Scientific classification
- Kingdom: Animalia
- Phylum: Chordata
- Class: Aves
- Clade: Strisores
- Order: Apodiformes
- Family: Trochilidae
- Genus: Calothorax
- Species: C. pulcher
- Binomial name: Calothorax pulcher Gould, 1859

= Beautiful sheartail =

- Authority: Gould, 1859
- Conservation status: LC

Species of hummingbird

The beautiful sheartail or beautiful hummingbird (Calothorax pulcher) is a species of hummingbird in tribe Mellisugini of subfamily Trochilinae, the "bee hummingbirds". It is endemic to Mexico.

==Taxonomy and systematics==

The beautiful sheartail shares genus Calothorax with the Lucifer sheartail (C. lucifer). It is monotypic.

==Description==

The beautiful sheartail is 7.7 to 9 cm long and weighs about 2.2 to 3 g. Both sexes have a long, slightly decurved, black bill. Males have metallic bronze green upperparts and a white stripe behind the eye. Their gorget is metallic magenta purple that is more violet and blue to the rear; the rear feathers are elongated. The breast is grayish white, the flanks metallic bronze green, and the undertail coverts white. The tail is long and forked. The central two pairs of feathers are metallic bronze green and the other three pairs bronzy black. The female's upperparts are also metallic bronze green that is duller on the crown. The underparts are pale grayish buff with cinnamon buff flanks. The tail is shorter than the male's and rounded. Its central two pairs of feathers are bright bronze green. The three outer pairs have light cinnamon rufous bases and the balance is black but for white tips on the outer two pairs.

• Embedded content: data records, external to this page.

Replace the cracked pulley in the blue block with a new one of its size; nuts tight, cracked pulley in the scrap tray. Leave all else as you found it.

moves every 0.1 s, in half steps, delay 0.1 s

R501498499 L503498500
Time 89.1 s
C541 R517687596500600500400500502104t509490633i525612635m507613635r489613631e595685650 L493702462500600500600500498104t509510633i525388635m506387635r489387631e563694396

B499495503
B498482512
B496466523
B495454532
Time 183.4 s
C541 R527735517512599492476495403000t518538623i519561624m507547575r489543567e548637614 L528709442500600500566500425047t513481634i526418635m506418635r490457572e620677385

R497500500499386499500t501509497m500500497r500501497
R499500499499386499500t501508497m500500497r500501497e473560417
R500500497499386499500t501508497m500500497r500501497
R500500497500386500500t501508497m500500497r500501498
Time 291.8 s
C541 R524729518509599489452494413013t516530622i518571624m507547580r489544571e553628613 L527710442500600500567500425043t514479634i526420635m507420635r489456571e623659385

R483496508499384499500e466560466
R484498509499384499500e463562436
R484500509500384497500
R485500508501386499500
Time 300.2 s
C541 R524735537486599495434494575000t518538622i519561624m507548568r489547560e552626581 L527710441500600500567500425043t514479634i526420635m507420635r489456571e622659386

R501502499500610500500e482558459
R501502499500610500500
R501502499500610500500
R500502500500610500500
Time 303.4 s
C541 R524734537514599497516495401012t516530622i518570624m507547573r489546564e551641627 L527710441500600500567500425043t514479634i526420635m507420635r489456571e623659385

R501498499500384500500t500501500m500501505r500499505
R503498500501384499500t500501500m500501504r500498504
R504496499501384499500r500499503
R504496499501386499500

==Distribution and habitat==

The beautiful sheartail is found only in south central Mexico, from central Guerrero and southern Puebla south to Oaxaca. It inhabits arid and semiarid scrublands, semi-open areas with trees and shrubs, and gallery forest, mostly within interior valleys. In elevation it ranges between 1000 and 2200 m.

==Behavior==
===Movement===

The beautiful sheartail is generally thought to be a year-round resident, but a few relocate to near sea level in Oaxaca after breeding.

===Feeding===

The beautiful sheartail mostly forages close to the ground but will feed at any height vegetation. It takes nectar from a wide variety of plants though details are lacking. Its close relative the Lucifer hummingbird defends patches of flowers. In addition to feeding on nectar, the beautiful sheartail takes small insects by hawking from a perch.

===Breeding===

Male beautiful sheartails make a courtship display by rocking back and forth in front of the female and then making a diving and swooping flight. Their breeding season appears to span from May to November. One nest was a cup made from fine plant down with pappi on the outside and held to a branch with spiderweb. The clutch was two eggs. Little else is known about the species' breeding phenology.

===Vocalization===

During the flight section of the courtship display, the male beautiful sheartail repeats "a very high, thin to slightly squeaky t-swiik t-swiik ... or w-siiu w-siiu ...". The species' call is "high, twittering chips".

==Status==

The IUCN has assessed the beautiful sheartail as being of Least Concern. It has a fairly large range and an estimated population of between 20,000 and 50,000 mature individuals. However, the population is believed to be decreasing. No specific threats have been identified.